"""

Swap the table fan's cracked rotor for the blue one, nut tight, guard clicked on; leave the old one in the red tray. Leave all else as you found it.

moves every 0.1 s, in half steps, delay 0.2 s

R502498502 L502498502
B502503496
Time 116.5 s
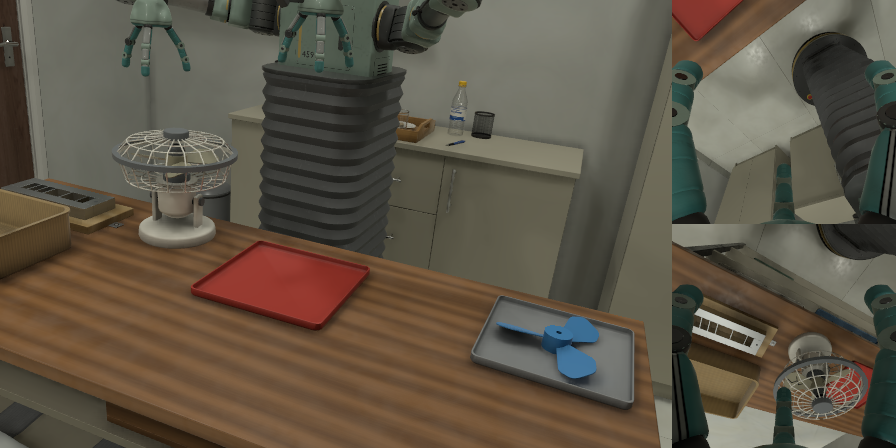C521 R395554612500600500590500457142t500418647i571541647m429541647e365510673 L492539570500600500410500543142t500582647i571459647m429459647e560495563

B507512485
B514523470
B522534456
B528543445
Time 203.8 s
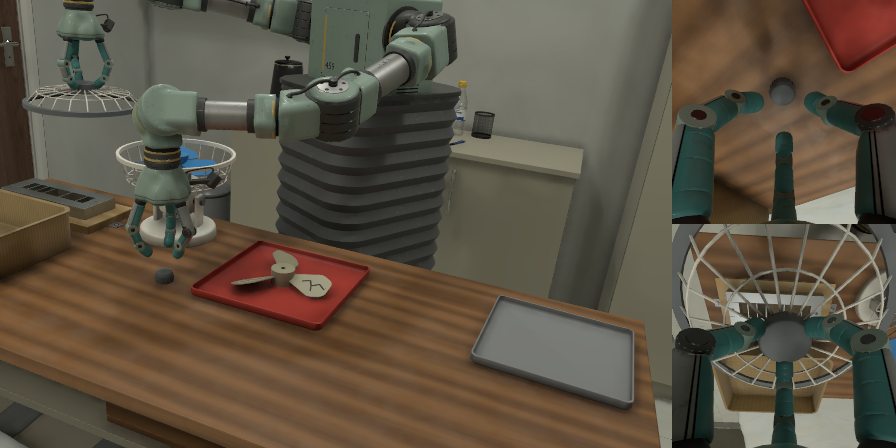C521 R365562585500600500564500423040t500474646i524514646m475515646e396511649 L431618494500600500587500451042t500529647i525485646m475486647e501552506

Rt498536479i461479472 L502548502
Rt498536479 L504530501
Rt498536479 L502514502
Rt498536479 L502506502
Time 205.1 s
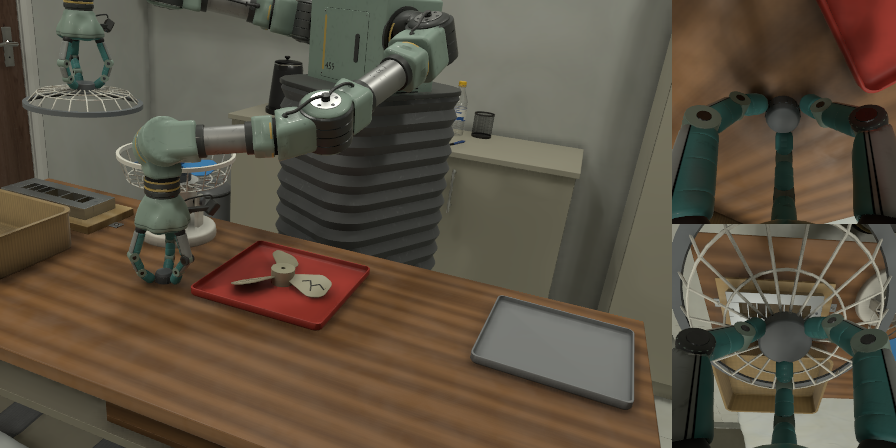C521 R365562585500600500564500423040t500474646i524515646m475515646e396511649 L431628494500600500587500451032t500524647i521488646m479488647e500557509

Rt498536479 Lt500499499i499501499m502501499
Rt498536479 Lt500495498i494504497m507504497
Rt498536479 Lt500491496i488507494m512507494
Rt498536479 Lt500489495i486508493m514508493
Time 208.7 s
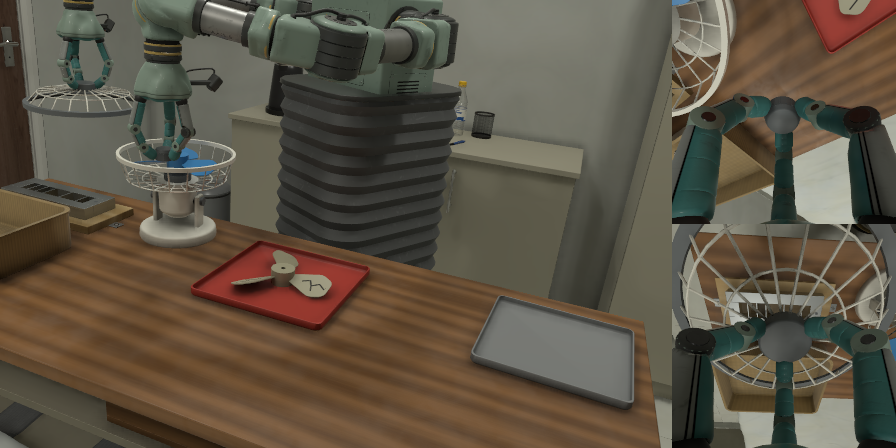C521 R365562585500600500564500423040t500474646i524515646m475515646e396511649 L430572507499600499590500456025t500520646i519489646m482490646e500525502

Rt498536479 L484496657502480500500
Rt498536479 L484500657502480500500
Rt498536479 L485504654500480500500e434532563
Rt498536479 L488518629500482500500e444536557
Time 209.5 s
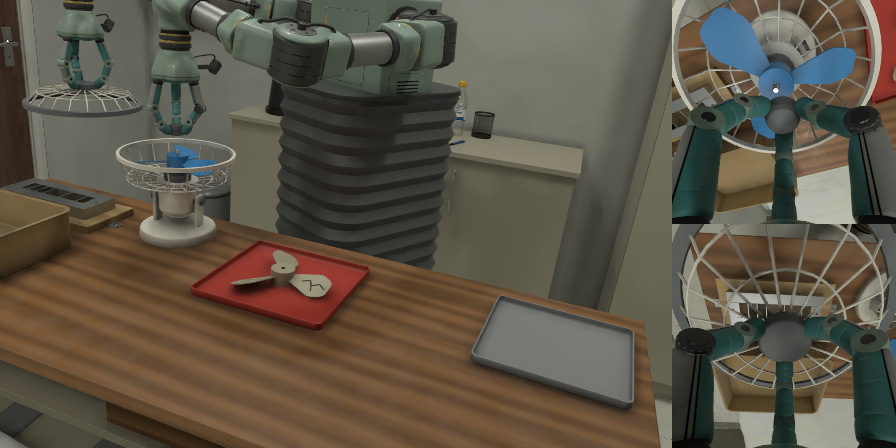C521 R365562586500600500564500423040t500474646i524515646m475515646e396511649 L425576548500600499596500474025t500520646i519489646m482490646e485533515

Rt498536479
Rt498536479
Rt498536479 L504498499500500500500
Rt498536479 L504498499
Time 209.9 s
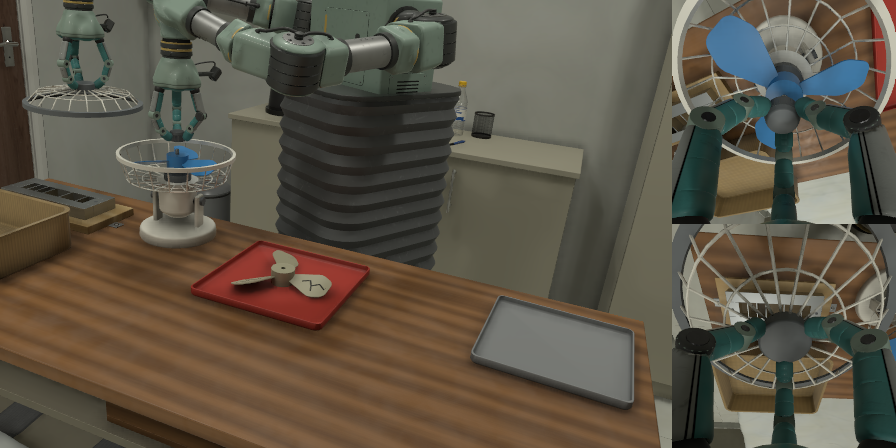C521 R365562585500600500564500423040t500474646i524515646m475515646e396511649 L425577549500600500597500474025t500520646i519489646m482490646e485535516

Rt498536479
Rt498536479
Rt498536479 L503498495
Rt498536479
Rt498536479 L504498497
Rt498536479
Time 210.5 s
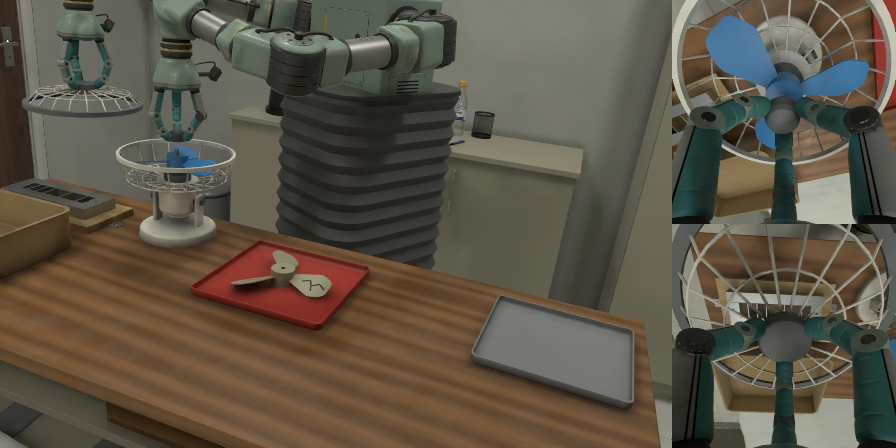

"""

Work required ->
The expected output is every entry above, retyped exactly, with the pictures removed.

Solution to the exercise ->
Swap the table fan's cracked rotor for the blue one, nut tight, guard clicked on; leave the old one in the red tray. Leave all else as you found it.

moves every 0.1 s, in half steps, delay 0.2 s

R502498502 L502498502
B502503496
Time 116.5 s
C521 R395554612500600500590500457142t500418647i571541647m429541647e365510673 L492539570500600500410500543142t500582647i571459647m429459647e560495563

B507512485
B514523470
B522534456
B528543445
Time 203.8 s
C521 R365562585500600500564500423040t500474646i524514646m475515646e396511649 L431618494500600500587500451042t500529647i525485646m475486647e501552506

Rt498536479i461479472 L502548502
Rt498536479 L504530501
Rt498536479 L502514502
Rt498536479 L502506502
Time 205.1 s
C521 R365562585500600500564500423040t500474646i524515646m475515646e396511649 L431628494500600500587500451032t500524647i521488646m479488647e500557509

Rt498536479 Lt500499499i499501499m502501499
Rt498536479 Lt500495498i494504497m507504497
Rt498536479 Lt500491496i488507494m512507494
Rt498536479 Lt500489495i486508493m514508493
Time 208.7 s
C521 R365562585500600500564500423040t500474646i524515646m475515646e396511649 L430572507499600499590500456025t500520646i519489646m482490646e500525502

Rt498536479 L484496657502480500500
Rt498536479 L484500657502480500500
Rt498536479 L485504654500480500500e434532563
Rt498536479 L488518629500482500500e444536557
Time 209.5 s
C521 R365562586500600500564500423040t500474646i524515646m475515646e396511649 L425576548500600499596500474025t500520646i519489646m482490646e485533515

Rt498536479
Rt498536479
Rt498536479 L504498499500500500500
Rt498536479 L504498499
Time 209.9 s
C521 R365562585500600500564500423040t500474646i524515646m475515646e396511649 L425577549500600500597500474025t500520646i519489646m482490646e485535516

Rt498536479
Rt498536479
Rt498536479 L503498495
Rt498536479
Rt498536479 L504498497
Rt498536479
Time 210.5 s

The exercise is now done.